Kurzprotokoll 12. Sitzung des Beirats nach § 52b Absatz 3b AMG zur Bewertung der Versorgungslage mit Arzneimitteln, die zur Anwendung bei Menschen bestimmt sind
vom 19. Oktober 2023
14.11.2023
Ort
Hybridkonferenz von 10:00 - 15:00 Uhr
Gemäß § 7 Absatz 1 der Geschäftsordnung des Beirats nach § 52b Absatz 3b des Arzneimittelgesetzes (AMG) erstellt die Geschäftsstelle ein Kurzprotokoll der Abstimmungsergebnisse (ausgewiesen als mehrheitlich oder einstimmig) innerhalb von 5 Werktagen nach den Sitzungen und veröffentlicht diese auf der Internetseite des BfArM.

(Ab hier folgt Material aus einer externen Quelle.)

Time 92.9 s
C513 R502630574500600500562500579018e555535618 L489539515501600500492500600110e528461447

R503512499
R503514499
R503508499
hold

Dem Beirat gehören als stimmberechtigte Mitglieder folgende Verbände, Organisationen, Institutionen und Behörden an (in alphabethischer Reihenfolge):
- Arbeitsgemeinschaft der Wissenschaftlichen Medizinischen Fachgesellschaften e.V. (AWMF)
- Arzneimittelkommission der Deutschen Apotheker (AMK)
- Arzneimittelkommission der deutschen Ärzteschaft (AkdÄ)
- Bundesinstitut für Arzneimittel und Medizinprodukte (BfArM)
- Bundesinstitut für Impfstoffe und biomedizinische Arzneimittel (Paul-Ehrlich-Institut (PEI))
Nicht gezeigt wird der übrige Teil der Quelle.